The notice does not have to be filed with the court although it certainly would help if it was since that establishes a clear date to measure the sixty days (or ten days) from. It is to be mailed certified with a return receipt. The notice is to contain a “counter-affidavit” which is actually specified in the statute. Unless the non-relocating parent files this counter-affidavit with the court within 30 days of receipt of the notice to relocate, the non-relocating parent shall be “foreclosed” from objecting to the relocation. If the objection is filed on a timely basis, the non-relocating parent is also empowered to ask that the Court enter an order denying the relocation. The objection must be verified as to its truth and requires specification if the objection is to the relocation or any modification sought as part of the relocation (as in where the distance makes the old schedule unrealistic).

If no timely counter-affidavit is filed the party wishing to move must file an affidavit that service was properly made and that the time period allowed has passed without filed objections. The return receipt card is also to be part of the affidavit and there is also to be a petition to confirm the relocation with a proposed modification order where necessary. Where an objection is properly filed to the relocation or the modification of the custody order, a hearing is to be scheduled to consider the request. The hearing is to be expedited and held before relocation is granted unless the court makes a finding that exigent circumstances justify a finding that relocation must precede the hearing.

In deciding a contested relocation case, the factors set forth in Section 5337(h) the factors are essentially the same that have evolved under the case law, such as the nature, quality and duration of the child’s relationship with each of the parents involved. Part of that is also the age and developmental needs of the child or children involved, taking into account the child’s needs. The court is to look at the financial and logistical suitability of alternative custody arrangements and to assess the child’s preference. It is also to examine whether the parents will promote or thwart the child’s continuing relationships with the other. The Court will assess whether relocation enhances the quality of life for (a) the parent proposing it and (b) the children involved. The Court is to examine motivation of the parties and to consider whether there is any history of abuse as that term is defined in the Protection from Abuse law.

The party proposing the relocation has the burden of showing that the move will promote the best interests of the child under subsection (i). Each party has the burden of showing the integrity of their motives in the litigation and failure to provide reasonable notice may be considered as indicia of deceit. This may also result in a finding of contempt and/or an assessment of attorneys fees.

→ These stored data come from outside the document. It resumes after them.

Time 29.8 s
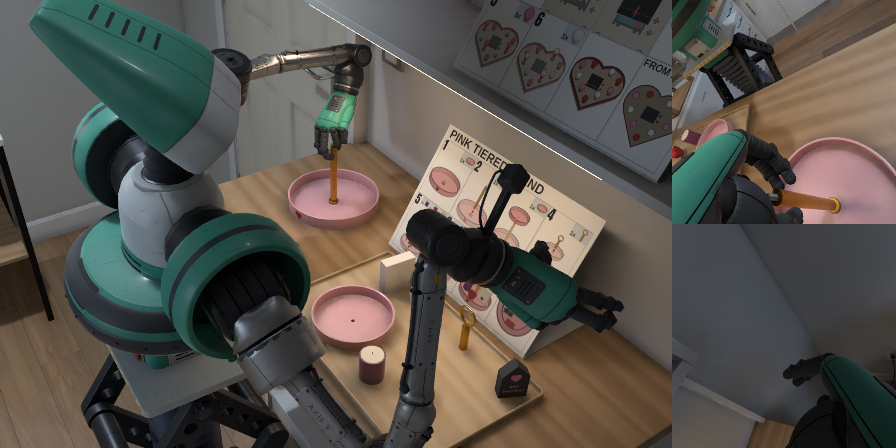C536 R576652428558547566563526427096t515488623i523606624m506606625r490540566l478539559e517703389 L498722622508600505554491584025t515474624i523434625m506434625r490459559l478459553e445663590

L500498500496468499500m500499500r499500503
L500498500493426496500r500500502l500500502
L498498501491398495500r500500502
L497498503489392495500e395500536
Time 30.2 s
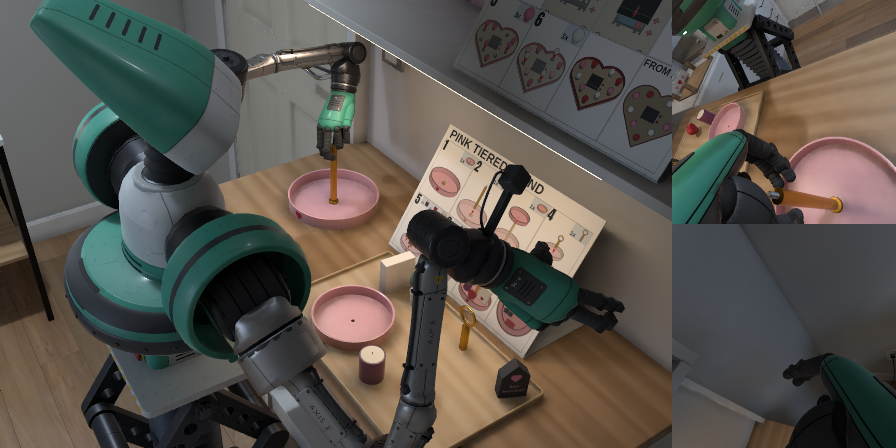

Finally, we now have a definition of “relocation” albeit a subjective one. Under Section 5322 it is a residence change that significantly impairs the ability of the non-relocating party to exercise custodial rights. Whereas the prior jurisdictional standards (i.e. out of county) have been substituted for an analysis relevant to the realities of geography – a move within a county may actually pose a greater impact on custody than a move out of state. Now, any relocation which affects the non-relocating parent’s custodial rights will be subject to this statute.